Our previous work demonstrated that functional disruption of SlHAK5 enhances Al sensitivity in mutants, concomitant with reduced citrate secretion [24]. Given the established role of cytosolic acidification in promoting SlSTOP1 accumulation, these findings strongly implicate SlHAK5 in modulating cytosolic pH dynamics. However, this raises a key mechanistic question: how does SlHAK5 regulate cytosolic pH homeostasis? As a plasma membrane-localized high-affinity K⁺ transporter, SlHAK5’s function in Al resistance appears independent of K⁺ deficiency [24]. Notably, experimental evidence from Arabidopsis and barley systems indicates that high-affinity K⁺ uptake occurs via H⁺-coupled transport, suggesting that AtHAK5 likely functions as a K⁺/H⁺ symporter in planta [35, 36]. Supporting this model, overexpression of OsHAK5 in rice leads to measurable alkalization of the growth medium [37]. Collectively, these observations support a mechanism whereby SlHAK5 mediates cytosolic pH regulation through H⁺ cotransport during Al stress (Fig. 7).

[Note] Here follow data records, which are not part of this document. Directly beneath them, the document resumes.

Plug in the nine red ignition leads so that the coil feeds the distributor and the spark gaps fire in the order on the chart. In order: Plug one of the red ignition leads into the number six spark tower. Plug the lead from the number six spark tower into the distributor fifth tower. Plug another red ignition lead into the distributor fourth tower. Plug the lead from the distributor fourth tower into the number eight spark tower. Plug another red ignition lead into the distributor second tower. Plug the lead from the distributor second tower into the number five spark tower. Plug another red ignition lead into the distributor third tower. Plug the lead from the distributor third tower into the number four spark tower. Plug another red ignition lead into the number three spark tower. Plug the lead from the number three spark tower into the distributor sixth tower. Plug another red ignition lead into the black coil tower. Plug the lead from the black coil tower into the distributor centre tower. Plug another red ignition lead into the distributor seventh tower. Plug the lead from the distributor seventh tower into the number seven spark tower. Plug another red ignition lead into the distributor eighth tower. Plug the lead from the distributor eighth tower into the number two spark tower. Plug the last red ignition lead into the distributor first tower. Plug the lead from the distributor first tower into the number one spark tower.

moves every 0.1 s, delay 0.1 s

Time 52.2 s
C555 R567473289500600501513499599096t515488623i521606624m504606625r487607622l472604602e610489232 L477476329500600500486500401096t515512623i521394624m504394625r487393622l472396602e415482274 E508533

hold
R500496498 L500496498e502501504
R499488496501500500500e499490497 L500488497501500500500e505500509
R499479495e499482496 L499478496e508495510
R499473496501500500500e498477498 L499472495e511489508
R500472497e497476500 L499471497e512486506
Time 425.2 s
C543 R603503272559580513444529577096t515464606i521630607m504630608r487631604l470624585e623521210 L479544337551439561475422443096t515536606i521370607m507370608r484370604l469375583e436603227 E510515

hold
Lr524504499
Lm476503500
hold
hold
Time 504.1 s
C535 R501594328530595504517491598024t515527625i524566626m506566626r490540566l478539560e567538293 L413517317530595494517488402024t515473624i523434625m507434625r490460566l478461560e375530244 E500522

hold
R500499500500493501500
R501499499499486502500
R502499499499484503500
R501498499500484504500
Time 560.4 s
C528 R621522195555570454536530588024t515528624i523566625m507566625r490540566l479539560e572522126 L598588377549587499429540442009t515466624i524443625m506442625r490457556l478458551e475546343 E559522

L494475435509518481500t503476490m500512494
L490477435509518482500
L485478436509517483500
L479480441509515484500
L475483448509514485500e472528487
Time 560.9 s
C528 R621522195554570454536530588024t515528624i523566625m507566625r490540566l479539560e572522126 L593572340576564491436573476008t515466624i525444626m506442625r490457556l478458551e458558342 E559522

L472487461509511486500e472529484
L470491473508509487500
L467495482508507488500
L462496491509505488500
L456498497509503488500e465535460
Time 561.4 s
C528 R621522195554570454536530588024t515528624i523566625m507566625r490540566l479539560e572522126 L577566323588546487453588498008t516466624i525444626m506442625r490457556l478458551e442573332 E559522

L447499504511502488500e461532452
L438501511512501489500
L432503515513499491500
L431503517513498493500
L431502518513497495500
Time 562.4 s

Schematic illustration of proton or Al stress induced cytosolic acidification in root apex of tomato. When root tips perceive H⁺ or Al³⁺ signals, they might drive concomitant H⁺ influx through IAA-H⁺ symporters, or experience dysregulation of plasma membrane H⁺-ATPase activity for inhibition of proton pumps, leading to pronounced cytosolic acidification (dashed lines represent putative processes). Al³⁺- or H⁺-induced cytosolic acidification in the root apex triggers SlSTOP1 protein accumulation to activate H⁺ or Al³⁺ resistance genes including *SlHAK5*. In turn, the upregulated *SlHAK5* expression promotes further cytosolic acidification through K⁺/H⁺ symport, thereby stabilizing SlSTOP1 itself.

Our findings align with and extend previous observations demonstrating that acidic conditions are essential for STOP1 activation and downstream gene expression. Several lines of evidence support this connection. First, experimental evidence showed that low pH alone can induce ALMT1 expression independently of aluminum stress, suggesting H⁺ sensitivity in STOP1-mediated signaling [25]. Second, in acid soils, STOP1 is constitutively active and regulates NRT1.1 expression, promoting rhizosphere alkalization as an adaptive response to low pH stress [38]. Third, under Pi-limiting conditions, STOP1-mediated ALMT1 expression drives malate secretion from root apices, facilitating Fe³⁺ chelation and root system remodeling—a process that operates preferentially in acidic environments [22, 39, 40]. Notably, this response is further enhanced by NH₄⁺, a proton-releasing nitrogen source [23]. While these studies collectively establish extracellular acidity as a prerequisite for STOP1 activation across multiple stress responses, our work provides novel insight by demonstrating that cytosolic acidification may serve as the unifying trigger for STOP1 stabilization and subsequent signaling (Fig. 7).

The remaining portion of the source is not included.